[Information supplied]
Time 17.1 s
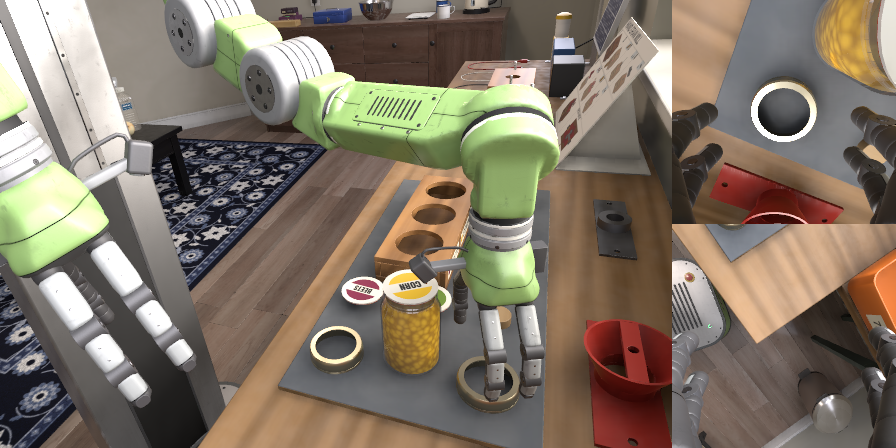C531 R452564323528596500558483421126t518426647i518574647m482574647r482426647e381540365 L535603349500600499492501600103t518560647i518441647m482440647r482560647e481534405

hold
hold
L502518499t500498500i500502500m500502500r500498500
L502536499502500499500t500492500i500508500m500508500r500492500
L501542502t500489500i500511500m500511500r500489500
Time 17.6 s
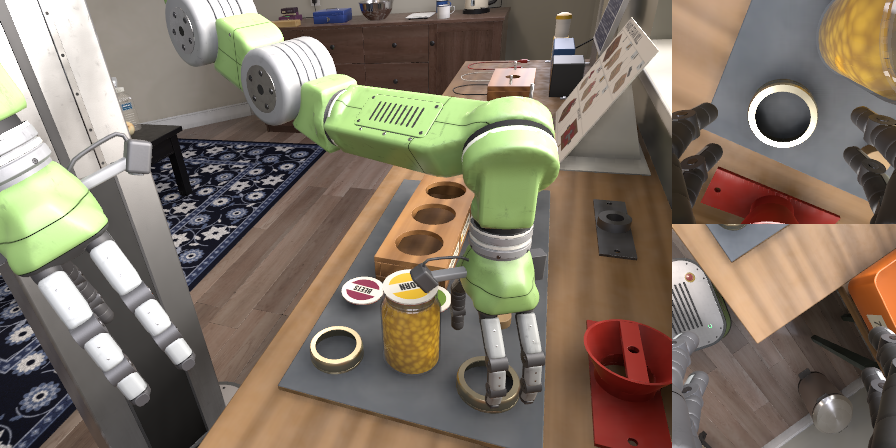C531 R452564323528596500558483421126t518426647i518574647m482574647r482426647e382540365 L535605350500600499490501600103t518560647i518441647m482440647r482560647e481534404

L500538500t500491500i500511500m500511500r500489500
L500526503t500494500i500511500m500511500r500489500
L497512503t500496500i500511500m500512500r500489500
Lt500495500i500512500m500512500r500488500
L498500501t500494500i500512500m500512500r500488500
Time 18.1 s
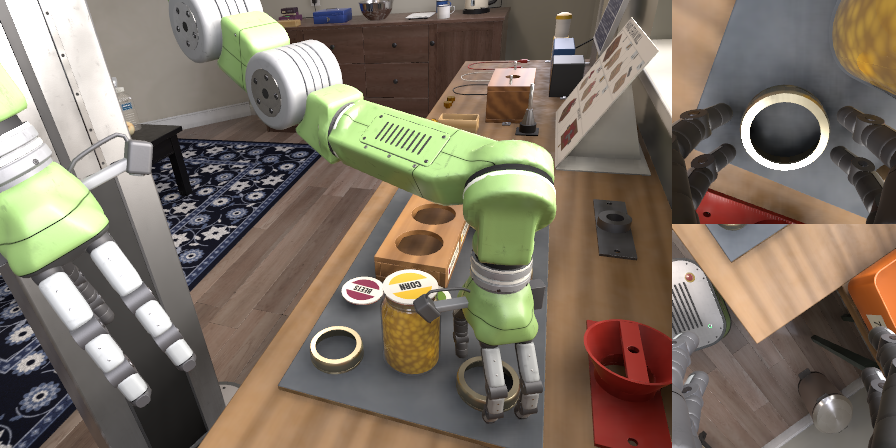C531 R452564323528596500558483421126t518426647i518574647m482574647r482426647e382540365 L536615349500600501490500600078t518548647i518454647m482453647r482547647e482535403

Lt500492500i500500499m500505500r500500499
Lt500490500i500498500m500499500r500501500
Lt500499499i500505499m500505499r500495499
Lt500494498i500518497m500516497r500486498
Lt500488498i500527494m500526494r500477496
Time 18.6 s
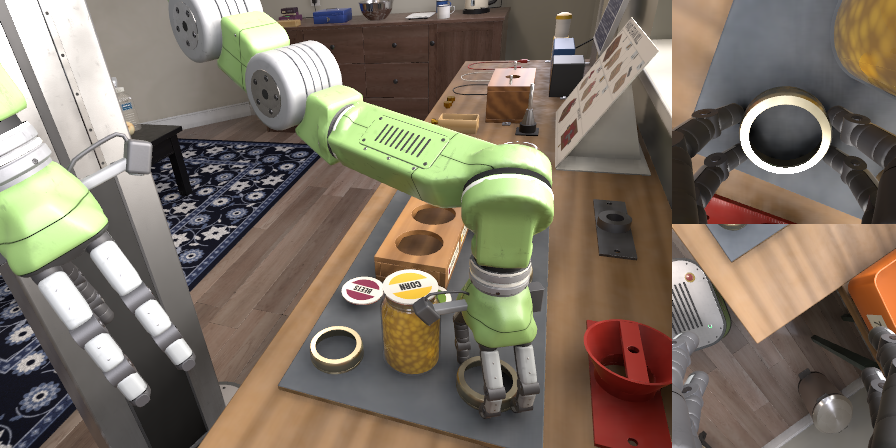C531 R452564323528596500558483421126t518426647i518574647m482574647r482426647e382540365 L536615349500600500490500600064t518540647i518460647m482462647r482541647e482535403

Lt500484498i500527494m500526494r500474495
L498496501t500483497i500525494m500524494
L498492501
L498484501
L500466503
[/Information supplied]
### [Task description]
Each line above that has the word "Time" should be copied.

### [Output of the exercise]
Time 17.1 s
Time 17.6 s
Time 18.1 s
Time 18.6 s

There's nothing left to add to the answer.